There must have been fifty horses in the field, and perhaps just as many cattle. Here were the old and the young, the strong and the lame, more horses than we had had on Crofton and Two Tree combined, more even than we had collected up on Biri. When I turned back, the horses blurring in front of my eyes, the last thing I caught sight of was Pat’s face. He was wearing an inscrutable expression, as if going through a calculation too complex to comprehend.
Then he simply nodded.
“We’ll take as many as we can.”
Rounding up the horses was difficult. Perhaps they had seen some terrible things from the invading war vets, but the wildness in them seemed to have made them distrust humans again.
As we were about to set off, Pat’s eyes had landed on the big gray mare and her plaintive little foal.
“What about Jade?” Pat asked. “And this foal of hers?”
There was no hesitation. John simply shook his head.
“She isn’t just one of the herd, Pat. She’s my horse.”
I knew what that relationship was like. Every horse is an individual, but, just like humans, sometimes those individuals click. That was the way it had been for Pat and Frisky.

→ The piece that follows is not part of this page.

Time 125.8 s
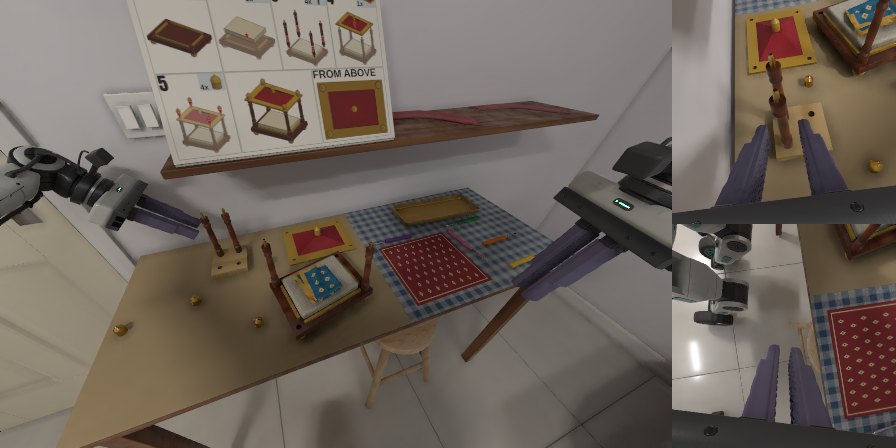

“John, you’re not thinking straight. See it from Jade’s perspective. How long have you got left? Two months? Three?”
“Less,” John admitted.
“When it comes, it comes fast. You might not have time. What if you couldn’t get Jade off? What if they …”
For a young man, John looked suddenly very old.
“If you get the farm back one day, John, I’ll ride her back here myself. I’m not trying to steal your horse off you … but I don’t want to leave her, not when I’ve seen what’s coming.” Pat paused. “And I have seen it, John.”
Jade seemed to move her head between Pat and John, following the conversation.
“You mean, if it ends, you’ll send her back?”
“If it ends, I don’t think I could stop her.”
In resignation, John passed Jade’s lead rope to Pat. Then, he ran his hand along the length of her muzzle. Good luck, he mouthed. Jade’s ears swiveled and folded forward, her lips turning to nibble at John’s hand.
As Pat led Jade off, her foal followed after. In the end we drove twelve horses from John’s fields to Biri. That same day we had to work on the foals in a round pen, and by the evening we had them eating out of our hands.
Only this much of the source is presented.